Currencies

Bank of England criticises UK banks’ risk management systems


The Bank of England has sharply criticised UK lenders for failing to tackle the risk management blind spots exposed by the collapse of a multibillion-dollar hedge fund, the energy price shock and other crises that have rocked financial markets in recent years.

The rebuke, delivered in letters to bank chiefs, highlights the BoE’s growing discomfort about the exposure of traditional financial institutions to the hedge funds, pensions and other non-banking financial institutions that are expected to be ground zero for the next financial crisis.

The letters were published on the day Andrew Griffith, the City minister, vowed to tackle another budding risk in the financial system by bringing forward a comprehensive consultation document on cryptocurrency regulation in “weeks not months”.

Policymakers have been largely sanguine about the impact of soaring inflation, recession and rocketing interest rates on the traditional banking system, which was forced to increase capital levels and overhaul risk management practices after the 2008 financial crisis.

But officials have become concerned that banks are not doing enough to mitigate the risks that could bleed over to them from other corners of the financial markets. The BoE has announced it will undertake a landmark exercise in the coming year to identify potential risks.

“During 2022, the market reaction to Russia’s invasion of Ukraine, and volatility in the nickel and long-dated gilt markets, reinforced the importance of a robust risk culture and sound risk management practices at firms,” the letters stated.

“Despite regular messaging from the PRA (Prudential Regulation Authority) on the subject, these events demonstrated that firms continue to unintentionally accrue large and concentrated exposures to single counterparties, without fully understanding the risks that could arise.”

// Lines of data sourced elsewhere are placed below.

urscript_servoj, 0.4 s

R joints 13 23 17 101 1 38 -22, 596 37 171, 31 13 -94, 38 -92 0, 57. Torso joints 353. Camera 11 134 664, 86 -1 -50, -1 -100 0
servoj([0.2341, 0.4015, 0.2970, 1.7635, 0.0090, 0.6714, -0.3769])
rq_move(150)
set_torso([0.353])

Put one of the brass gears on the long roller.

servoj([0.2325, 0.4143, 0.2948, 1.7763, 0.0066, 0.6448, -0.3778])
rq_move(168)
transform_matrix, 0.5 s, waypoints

Officials had already warned banks about deficiencies in their risk management and governance frameworks that were highlighted by the collapse of Archegos Capital, which caused $10bn of trading losses for global banks in 2021.

PRA officials said they expected banks to thoroughly review their exposures and added that the authority would monitor how banks managed those risks, especially from non-bank financial institutions.

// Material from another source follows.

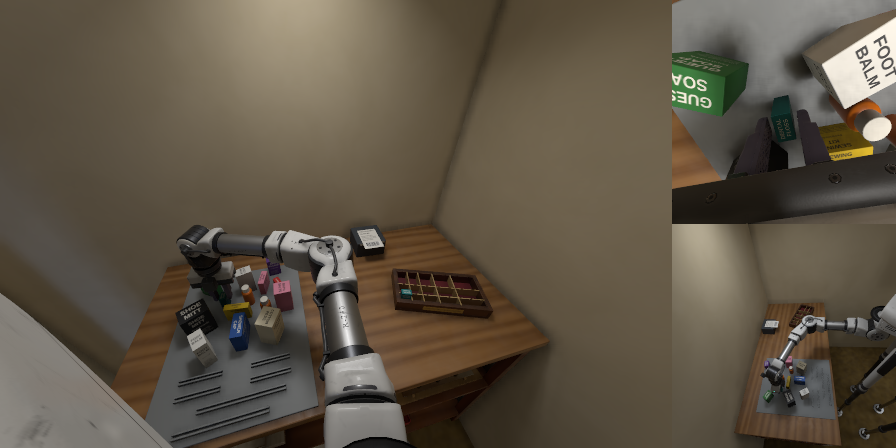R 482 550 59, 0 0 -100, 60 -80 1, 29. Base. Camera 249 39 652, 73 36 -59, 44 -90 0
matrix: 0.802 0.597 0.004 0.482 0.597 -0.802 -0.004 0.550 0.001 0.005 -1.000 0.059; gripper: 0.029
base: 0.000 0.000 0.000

In a separate letter sent to insurers, the BoE warned that underwriters’ ability to gauge catastrophe risks such as cyber attacks remained “immature” and could leave them exposed to “outsized losses”. The bank added that it would work with the industry to manage risk better from non-weather related catastrophes.

Appearing before the Treasury select committee on Tuesday, Griffith gave fresh details of the government’s bid to tame risks in the hugely volatile cryptocurrency sector.

The UK will publish two papers in “weeks not months” — one on how to regulate private cryptocurrencies such as Bitcoin and another on central bank digital currency, Griffith said.

He added that the regime would go further than the EU’s long-awaited Markets in Crypto Assets (MICA) regulation by including measures around decentralised finance and that the UK’s approach would be “more agile” than MICA, which has been on the drawing board since 2020.

The objective is to “clearly telegraph the risks” associated with private cryptocurrencies, “but not to legitimise” those that are destructive, he said. He stressed that it was still a question of “if not when” a central bank digital currency is created, and that any such currency would be issued in a way that “wouldn’t allow the government to see” what individuals were spending their money on.

Griffith also defended the more controversial elements of the government’s Edinburgh package of financial services reforms, promising that a review of rules on senior managers’ accountability for failures on their watch would look at issues such as the time to process applications for approvals and how many people are covered by the rules.